Passages by Gail Sheehy
"Passages: Predictable Crises of Adult Life" by Gail Sheehy is a seminal work that explores the predictable transitions individuals face throughout adulthood. Through in-depth interviews, Sheehy outlines four major "passages" that occur between the ages of eighteen and fifty, beginning with the initial move into adulthood and culminating in a phase she terms "Renewal." The book highlights the differences in developmental experiences between men and women, emphasizing how these transitions impact relationships and personal growth.
Sheehy’s approach is rooted in her own life experiences, which prompted her to investigate the common struggles adults encounter, such as navigating career challenges and the complexities of balancing motherhood with professional aspirations. While the book is written in a popular journalistic style rather than an academic tone, it has sparked significant conversations around women’s development and the interplay between genders in adult life.
Despite some criticism regarding its scholarly rigor, "Passages" has had a considerable cultural impact, selling millions of copies and resonating with readers who find its insights reflective of their own experiences. The work has paved the way for further academic exploration of adult development, particularly regarding women's roles in contemporary society.
Passages by Gail Sheehy
First published: 1976
Type of work: Social criticism
Form and Content
Gail Sheehy’s title Passages: Predictable Crises of Adult Life refers to the passages or transitions that people make between years of relative stability in their adult lives. Passages are often painful periods during which women and men are forced to change their assumptions about their relationships, their jobs, and their goals. (Although her subtitle refers to “crises,” Sheehy prefers the less threatening word “passages.”) These passages are predictable—one way or another, all adults must move from one stage to the next.
Before Passages was published, the stages of children’s lives (such as “the terrible twos”) were well known, but little had been written about how adults develop, and that little was mainly written by men about men. In contrast, Sheehy describes the development of both women and men. She goes on to show that women’s lives have different changes from men’s and that these changes affect not only the women themselves but also their marriages.
Sheehy began to think about passages one day in her mid-thirties. In her job as a journalist, she was talking to a young boy in Northern Ireland—and his face was shot off. That moment shattered her comfortable assumptions about life and made her confront her own mortality. In her anguish, she wondered if she was unique and alone in what was happening to her at that time in her life. So she set about interviewing other adults about growing older and in time developed a general description of the stages that both men and women live through between the ages of eighteen and about fifty.

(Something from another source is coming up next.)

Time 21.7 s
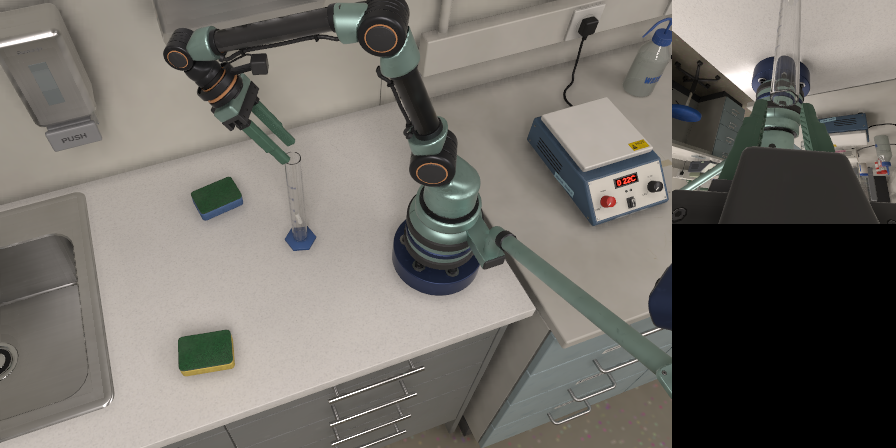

Passages is divided into seven parts containing twenty-five chapters and many more subchapters, as well as notes, a bibliography, and an index. It describes more or less chronologically the four predictable passages of adulthood and illustrates them with material drawn from more than one hundred in-depth interviews. Although Passages is not wed to theory, Sheehy insists that all adults must navigate the same passages; either they fail and become life’s losers, or they succeed and lead more fulfilling lives. Note too that adults cannot skip a passage; they cannot jump directly from disturbed late adolescence to a fulfilled midlife.
Sheehy distinguishes four major times of passage. At about age eighteen, men and women begin their adult lives by “Pulling Up Roots.” Then in their “Trying Twenties,” they begin to take their place in the world. Turning thirty gives them a new set of problems, and “The Deadline Decade” from thirty-five to forty-five poses even more. If these passages are navigated with some success, Sheehy believes that adults can look forward to happiness and “Renewal.”
Context
Because Sheehy is not a trained psychologist and because she writes in a popular journalistic style, Passages is seldom mentioned in scholarly books. Professionals seem to regard it as a sourcebook, a popular work which has been useful in getting women interested in their own development. Nevertheless, its impact has been great. For one thing, Sheehy was a pioneer. Before her book, few studies differentiated women’s development from men’s, and few discussed the relations between men and women as they are affected by different personal timetables. She was one of the early writers to focus on one of the most important problems that continue to face contemporary women: how to mix motherhood and a career. All in all, her book has contributed to creating a favorable climate of opinion for discussion of the development of adult women and for more professional and academic studies of them.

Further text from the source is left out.